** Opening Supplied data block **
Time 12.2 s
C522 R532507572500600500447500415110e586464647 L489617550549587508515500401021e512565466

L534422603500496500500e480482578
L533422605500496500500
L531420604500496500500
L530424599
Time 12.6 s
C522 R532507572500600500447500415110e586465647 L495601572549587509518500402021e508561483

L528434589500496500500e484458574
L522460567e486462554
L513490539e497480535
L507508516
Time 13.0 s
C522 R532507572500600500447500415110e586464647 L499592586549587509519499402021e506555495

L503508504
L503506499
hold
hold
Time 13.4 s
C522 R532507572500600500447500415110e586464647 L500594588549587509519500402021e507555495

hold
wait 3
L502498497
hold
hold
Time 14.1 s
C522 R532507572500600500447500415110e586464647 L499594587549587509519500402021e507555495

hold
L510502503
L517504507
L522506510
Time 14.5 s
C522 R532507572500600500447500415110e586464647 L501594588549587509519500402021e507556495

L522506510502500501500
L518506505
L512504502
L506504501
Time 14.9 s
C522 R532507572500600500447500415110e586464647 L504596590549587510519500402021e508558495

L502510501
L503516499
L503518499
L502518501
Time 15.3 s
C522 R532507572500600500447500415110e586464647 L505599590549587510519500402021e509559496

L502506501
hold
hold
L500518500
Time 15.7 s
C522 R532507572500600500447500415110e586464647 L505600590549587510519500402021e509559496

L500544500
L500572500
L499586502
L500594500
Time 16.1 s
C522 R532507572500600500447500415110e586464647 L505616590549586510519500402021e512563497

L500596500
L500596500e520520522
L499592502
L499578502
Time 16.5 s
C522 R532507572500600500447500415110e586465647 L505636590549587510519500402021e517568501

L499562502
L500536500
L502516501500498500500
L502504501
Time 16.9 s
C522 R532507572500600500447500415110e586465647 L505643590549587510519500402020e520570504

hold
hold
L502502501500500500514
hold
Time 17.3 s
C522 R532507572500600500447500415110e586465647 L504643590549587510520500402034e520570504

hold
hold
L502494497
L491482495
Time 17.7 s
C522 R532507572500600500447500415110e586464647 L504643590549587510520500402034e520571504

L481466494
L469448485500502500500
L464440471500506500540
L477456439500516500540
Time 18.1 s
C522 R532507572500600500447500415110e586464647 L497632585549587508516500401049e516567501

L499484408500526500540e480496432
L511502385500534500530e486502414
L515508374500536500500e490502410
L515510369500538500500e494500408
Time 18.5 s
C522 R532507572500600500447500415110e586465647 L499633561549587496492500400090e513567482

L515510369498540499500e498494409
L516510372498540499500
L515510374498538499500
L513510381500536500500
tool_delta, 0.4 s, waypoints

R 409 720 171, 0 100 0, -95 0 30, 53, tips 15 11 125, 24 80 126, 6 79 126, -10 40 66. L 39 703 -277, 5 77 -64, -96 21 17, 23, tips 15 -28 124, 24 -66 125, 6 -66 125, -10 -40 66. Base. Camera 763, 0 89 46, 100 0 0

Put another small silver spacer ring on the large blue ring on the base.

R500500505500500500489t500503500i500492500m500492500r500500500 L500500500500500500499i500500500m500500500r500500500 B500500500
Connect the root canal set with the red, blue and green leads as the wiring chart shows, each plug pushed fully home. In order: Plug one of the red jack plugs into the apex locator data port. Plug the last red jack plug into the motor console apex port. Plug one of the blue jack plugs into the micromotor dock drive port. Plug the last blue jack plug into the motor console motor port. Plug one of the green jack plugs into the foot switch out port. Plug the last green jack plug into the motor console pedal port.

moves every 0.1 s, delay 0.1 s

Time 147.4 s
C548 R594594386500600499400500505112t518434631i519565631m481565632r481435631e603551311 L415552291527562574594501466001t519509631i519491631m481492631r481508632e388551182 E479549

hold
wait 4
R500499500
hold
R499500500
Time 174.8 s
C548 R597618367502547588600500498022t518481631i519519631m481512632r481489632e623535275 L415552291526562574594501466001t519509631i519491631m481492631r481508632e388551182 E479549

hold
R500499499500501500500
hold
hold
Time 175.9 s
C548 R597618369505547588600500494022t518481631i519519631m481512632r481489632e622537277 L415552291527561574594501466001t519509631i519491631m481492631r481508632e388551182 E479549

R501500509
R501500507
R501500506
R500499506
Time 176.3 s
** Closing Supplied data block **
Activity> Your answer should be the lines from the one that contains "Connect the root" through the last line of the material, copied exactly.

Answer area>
Connect the root canal set with the red, blue and green leads as the wiring chart shows, each plug pushed fully home. In order: Plug one of the red jack plugs into the apex locator data port. Plug the last red jack plug into the motor console apex port. Plug one of the blue jack plugs into the micromotor dock drive port. Plug the last blue jack plug into the motor console motor port. Plug one of the green jack plugs into the foot switch out port. Plug the last green jack plug into the motor console pedal port.

moves every 0.1 s, delay 0.1 s

Time 147.4 s
C548 R594594386500600499400500505112t518434631i519565631m481565632r481435631e603551311 L415552291527562574594501466001t519509631i519491631m481492631r481508632e388551182 E479549

hold
wait 4
R500499500
hold
R499500500
Time 174.8 s
C548 R597618367502547588600500498022t518481631i519519631m481512632r481489632e623535275 L415552291526562574594501466001t519509631i519491631m481492631r481508632e388551182 E479549

hold
R500499499500501500500
hold
hold
Time 175.9 s
C548 R597618369505547588600500494022t518481631i519519631m481512632r481489632e622537277 L415552291527561574594501466001t519509631i519491631m481492631r481508632e388551182 E479549

R501500509
R501500507
R501500506
R500499506
Time 176.3 s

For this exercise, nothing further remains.